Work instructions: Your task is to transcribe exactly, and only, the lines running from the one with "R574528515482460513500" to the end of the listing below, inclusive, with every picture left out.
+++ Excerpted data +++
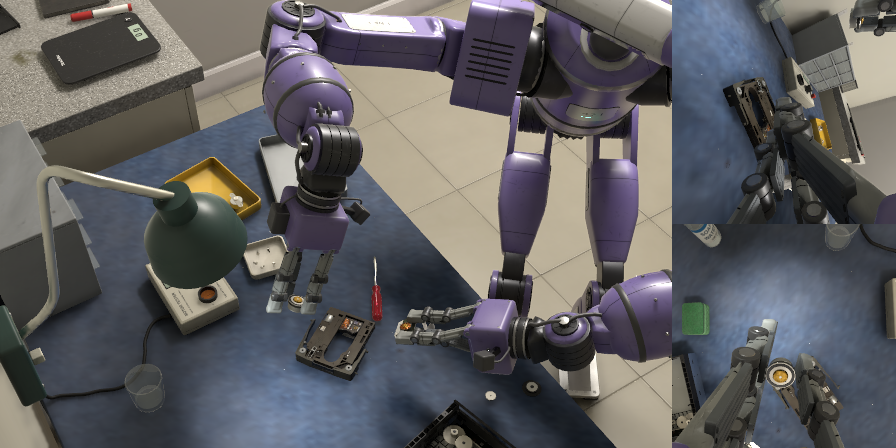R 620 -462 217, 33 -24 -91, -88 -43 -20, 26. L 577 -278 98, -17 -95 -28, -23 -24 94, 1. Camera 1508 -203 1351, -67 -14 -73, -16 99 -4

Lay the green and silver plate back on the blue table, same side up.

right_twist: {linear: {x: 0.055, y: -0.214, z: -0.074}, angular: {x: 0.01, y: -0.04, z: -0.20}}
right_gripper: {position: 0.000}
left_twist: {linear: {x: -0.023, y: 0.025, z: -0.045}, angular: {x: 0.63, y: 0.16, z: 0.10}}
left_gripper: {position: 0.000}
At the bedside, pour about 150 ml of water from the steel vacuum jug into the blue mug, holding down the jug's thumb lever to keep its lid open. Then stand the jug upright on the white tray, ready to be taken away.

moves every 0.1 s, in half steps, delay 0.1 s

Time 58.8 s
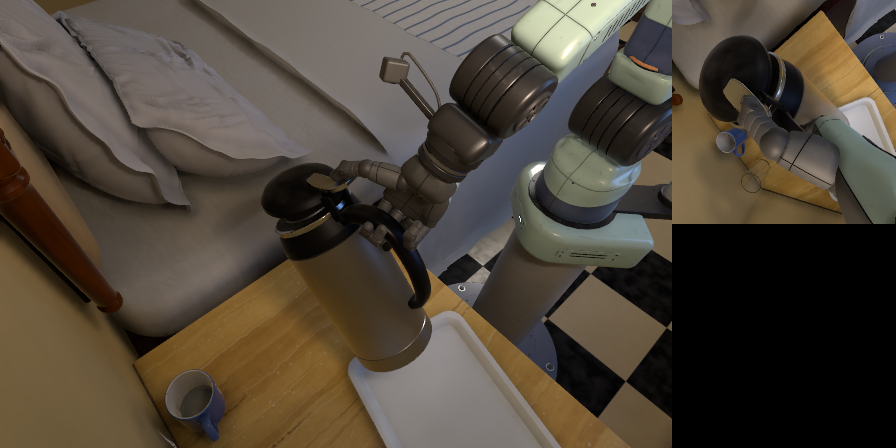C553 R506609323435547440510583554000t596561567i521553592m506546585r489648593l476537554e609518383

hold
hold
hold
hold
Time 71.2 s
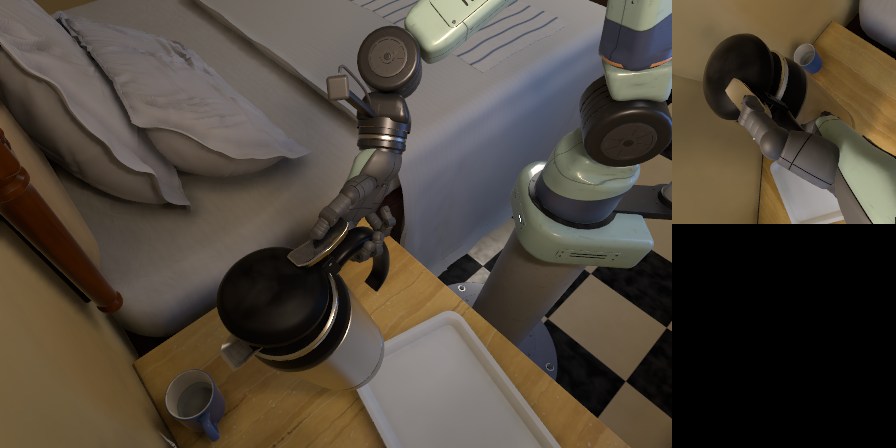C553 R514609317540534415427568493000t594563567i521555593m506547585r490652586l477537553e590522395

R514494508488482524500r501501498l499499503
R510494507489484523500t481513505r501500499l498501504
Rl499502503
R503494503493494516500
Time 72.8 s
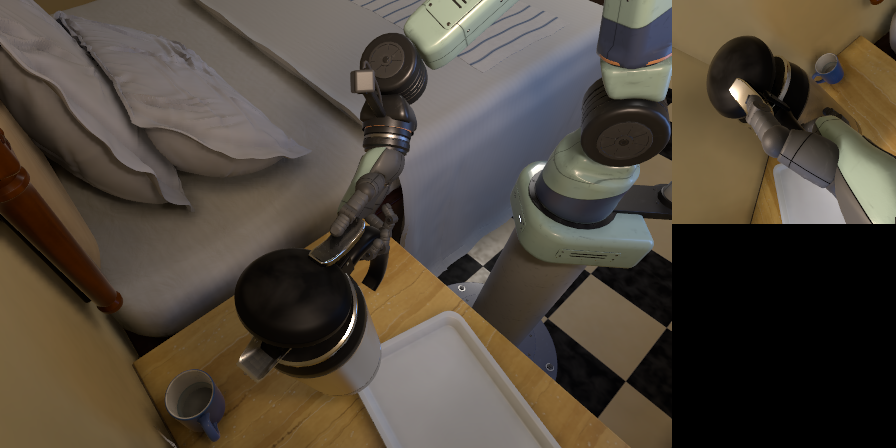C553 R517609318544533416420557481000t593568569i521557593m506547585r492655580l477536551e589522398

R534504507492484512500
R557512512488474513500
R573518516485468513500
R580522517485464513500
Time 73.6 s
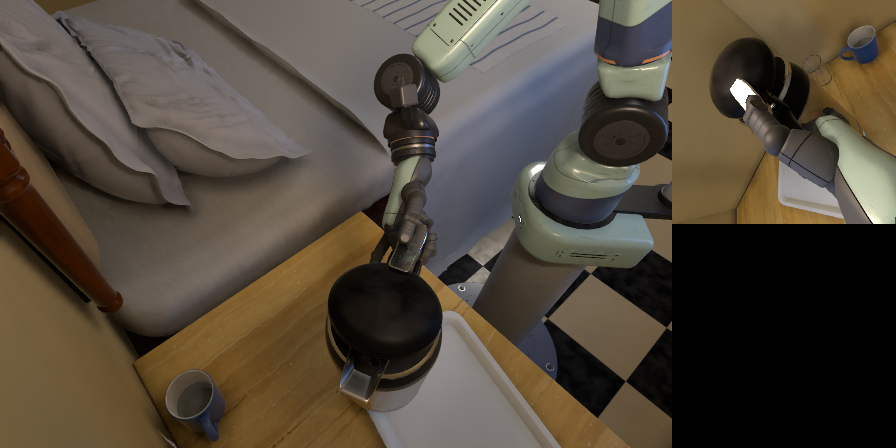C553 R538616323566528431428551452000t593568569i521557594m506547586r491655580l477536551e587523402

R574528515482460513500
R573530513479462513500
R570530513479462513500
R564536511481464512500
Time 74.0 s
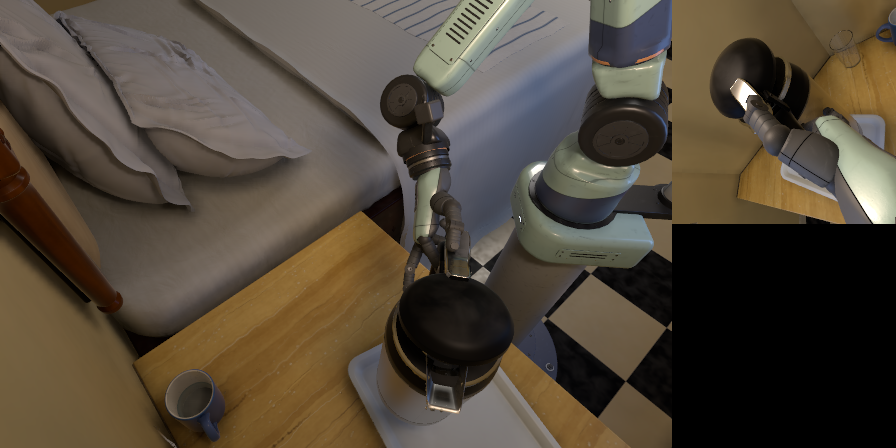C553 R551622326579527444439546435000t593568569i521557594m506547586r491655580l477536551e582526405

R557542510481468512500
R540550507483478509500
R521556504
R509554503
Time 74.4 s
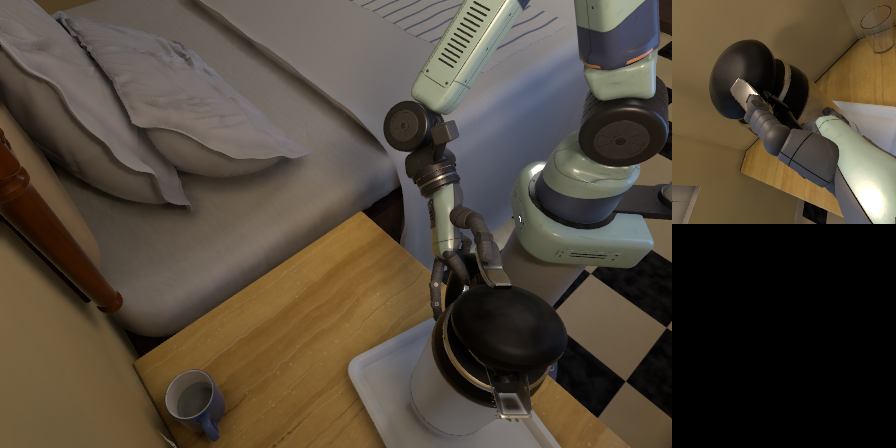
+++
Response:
R574528515482460513500
R573530513479462513500
R570530513479462513500
R564536511481464512500
Time 74.0 s
C553 R551622326579527444439546435000t593568569i521557594m506547586r491655580l477536551e582526405

R557542510481468512500
R540550507483478509500
R521556504
R509554503
Time 74.4 s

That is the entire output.